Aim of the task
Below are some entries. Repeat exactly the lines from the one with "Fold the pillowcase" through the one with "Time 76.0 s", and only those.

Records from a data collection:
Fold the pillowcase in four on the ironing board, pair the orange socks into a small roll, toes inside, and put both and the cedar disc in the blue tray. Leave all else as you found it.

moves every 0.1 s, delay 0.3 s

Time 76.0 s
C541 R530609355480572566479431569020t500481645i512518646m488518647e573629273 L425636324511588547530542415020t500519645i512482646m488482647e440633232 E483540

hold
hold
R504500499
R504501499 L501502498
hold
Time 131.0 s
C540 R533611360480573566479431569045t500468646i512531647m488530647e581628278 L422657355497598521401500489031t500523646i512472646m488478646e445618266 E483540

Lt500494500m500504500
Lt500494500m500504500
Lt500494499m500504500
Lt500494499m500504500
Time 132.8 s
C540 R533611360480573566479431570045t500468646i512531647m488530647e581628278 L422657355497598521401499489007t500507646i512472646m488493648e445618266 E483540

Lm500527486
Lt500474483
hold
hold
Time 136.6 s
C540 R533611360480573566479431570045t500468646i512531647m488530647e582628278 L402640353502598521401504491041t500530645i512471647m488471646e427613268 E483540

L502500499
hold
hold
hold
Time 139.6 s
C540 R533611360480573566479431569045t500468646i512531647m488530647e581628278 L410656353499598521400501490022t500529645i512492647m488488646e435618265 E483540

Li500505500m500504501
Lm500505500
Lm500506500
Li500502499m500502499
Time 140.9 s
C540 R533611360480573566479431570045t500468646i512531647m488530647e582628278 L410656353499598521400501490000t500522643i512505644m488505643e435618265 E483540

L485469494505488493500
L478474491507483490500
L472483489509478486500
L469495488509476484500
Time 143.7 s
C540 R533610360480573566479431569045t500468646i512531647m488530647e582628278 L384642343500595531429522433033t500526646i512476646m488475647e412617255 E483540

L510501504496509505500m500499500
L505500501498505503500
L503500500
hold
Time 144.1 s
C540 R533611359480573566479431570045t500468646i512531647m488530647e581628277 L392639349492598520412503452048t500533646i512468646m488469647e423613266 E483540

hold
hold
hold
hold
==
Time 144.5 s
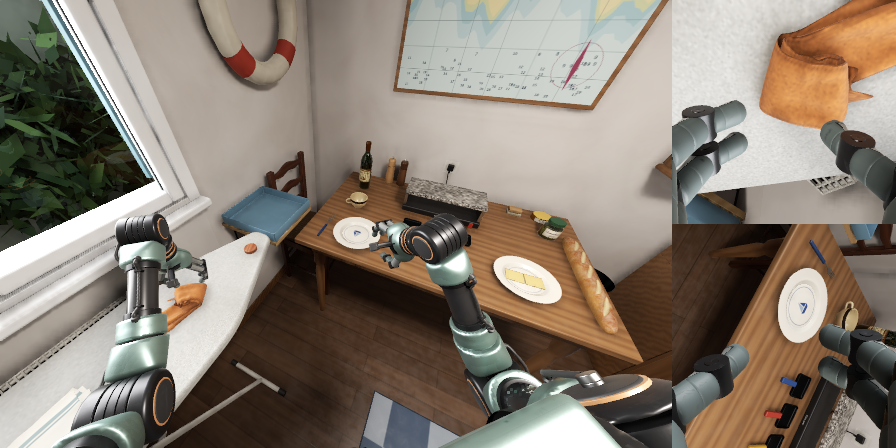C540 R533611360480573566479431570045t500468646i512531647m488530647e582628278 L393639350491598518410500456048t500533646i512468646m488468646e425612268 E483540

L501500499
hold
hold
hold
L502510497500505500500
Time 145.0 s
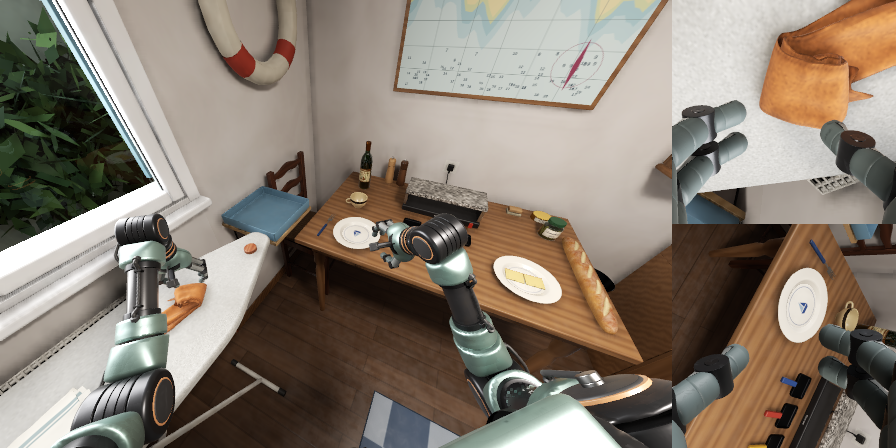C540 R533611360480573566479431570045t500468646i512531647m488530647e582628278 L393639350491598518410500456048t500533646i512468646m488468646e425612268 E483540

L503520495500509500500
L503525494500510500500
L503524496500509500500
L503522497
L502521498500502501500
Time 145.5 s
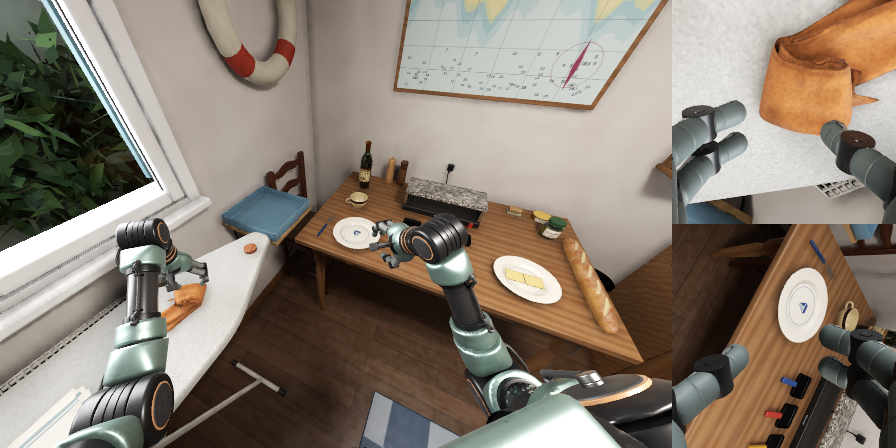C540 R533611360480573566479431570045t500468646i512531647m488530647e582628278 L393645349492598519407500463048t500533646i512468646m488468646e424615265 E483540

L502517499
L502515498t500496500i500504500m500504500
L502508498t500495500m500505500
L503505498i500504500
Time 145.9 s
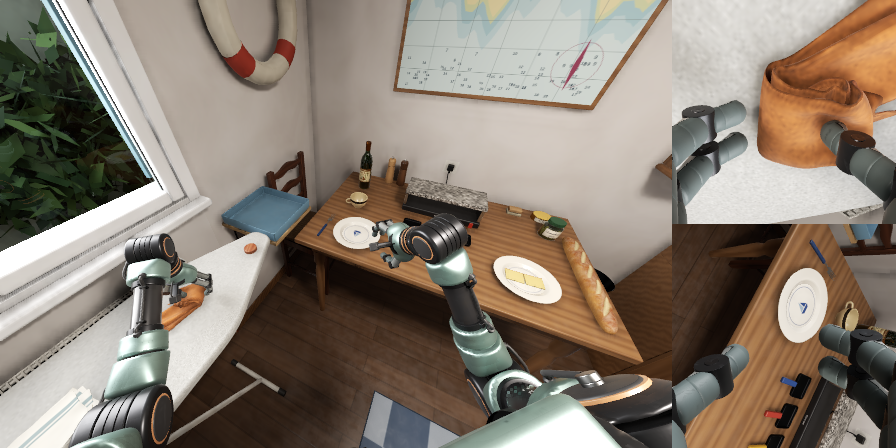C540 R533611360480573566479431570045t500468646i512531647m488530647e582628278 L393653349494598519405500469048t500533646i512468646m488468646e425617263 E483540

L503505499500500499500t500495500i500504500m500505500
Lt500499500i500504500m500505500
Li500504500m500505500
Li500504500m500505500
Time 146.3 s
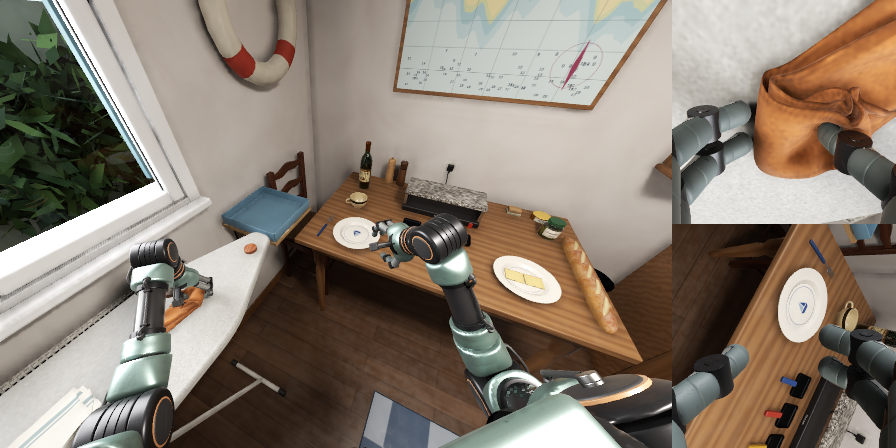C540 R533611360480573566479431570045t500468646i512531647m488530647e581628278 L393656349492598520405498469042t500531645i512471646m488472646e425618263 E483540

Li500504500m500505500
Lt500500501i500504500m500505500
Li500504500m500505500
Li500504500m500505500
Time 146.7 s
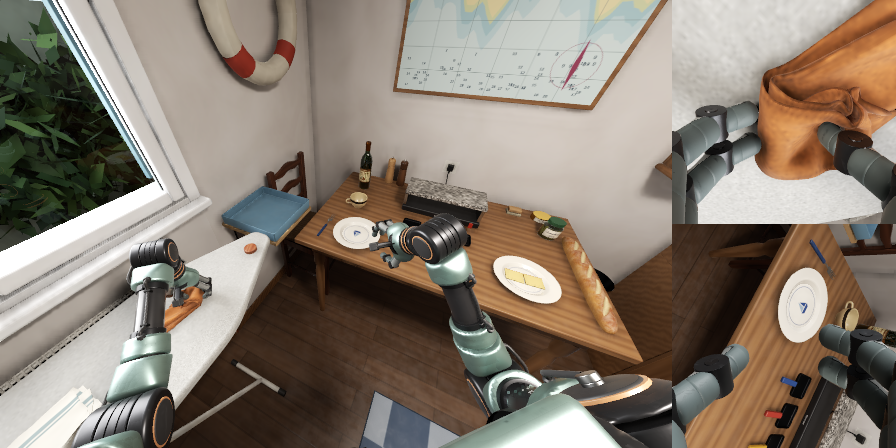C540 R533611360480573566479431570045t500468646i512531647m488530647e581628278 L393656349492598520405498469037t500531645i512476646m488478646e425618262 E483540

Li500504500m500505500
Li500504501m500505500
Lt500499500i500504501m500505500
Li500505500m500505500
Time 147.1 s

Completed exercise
Fold the pillowcase in four on the ironing board, pair the orange socks into a small roll, toes inside, and put both and the cedar disc in the blue tray. Leave all else as you found it.

moves every 0.1 s, delay 0.3 s

Time 76.0 s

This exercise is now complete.